A lot of our PCs have 2 GPUs, and distributed training can be a pain in the ass. So instead, when sweeping, we tend to run an instance of the sweep on each GPU. To do this, open 2 terminal windows, and run the following commands:
CUDA_VISIBLE_DEVICES=0 wandb agent <user>/<project-name>/<sweep-id>CUDA_VISIBLE_DEVICES=1 wandb agent <user>/<project-name>/<sweep-id>This will run the sweep on both GPUs independently, side-stepping the problems distributed training can cause.
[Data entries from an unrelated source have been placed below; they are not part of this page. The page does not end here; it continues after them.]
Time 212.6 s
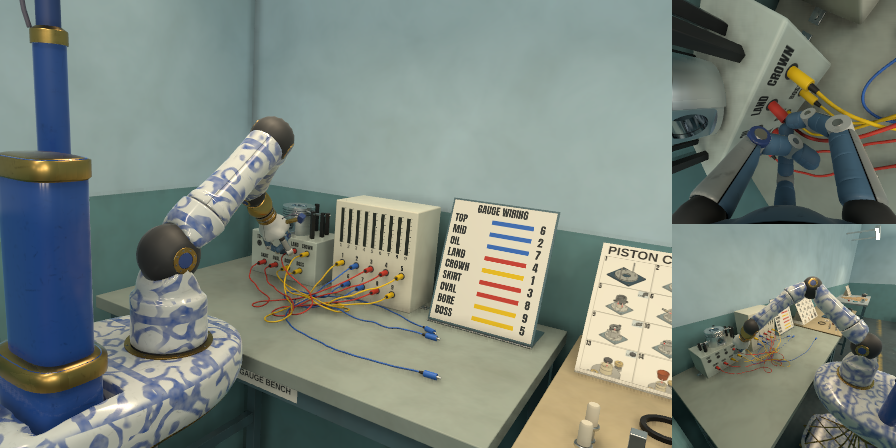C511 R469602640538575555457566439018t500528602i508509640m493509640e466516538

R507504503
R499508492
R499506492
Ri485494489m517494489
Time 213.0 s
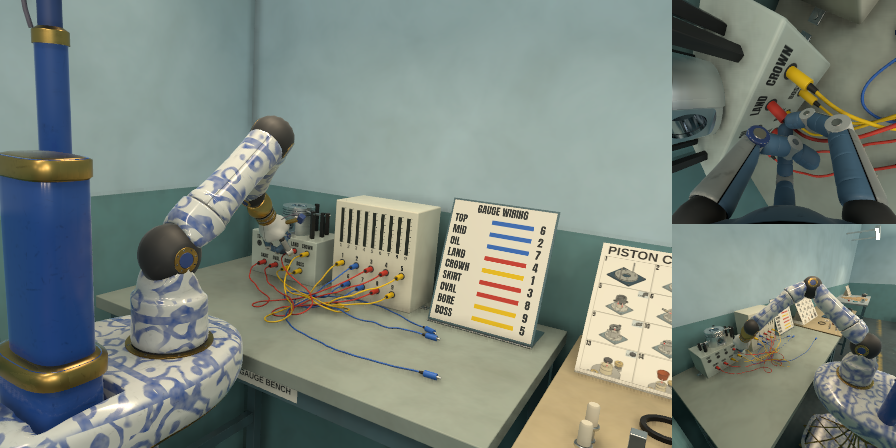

In the past year, we've used WandB a lot for our experiment tracking and hyperparameter optimization, and found that in a lot of cases it breaks in unexpected ways. It also lacks feature completeness, like being able to pick your own algorithm for hyperparameter optimization. And the reason this tends to be a time consuming issue every time is because their documentation is wildly incomplete (even claude often can't help). MLFlow is more difficult to set up, but we found it to be more reliable and feature complete. It's also Bring Your Own Hyperparameter Optimization (BYOHPO) friendly. Because of WandB's simplicity though, we still recommend it as a starting point.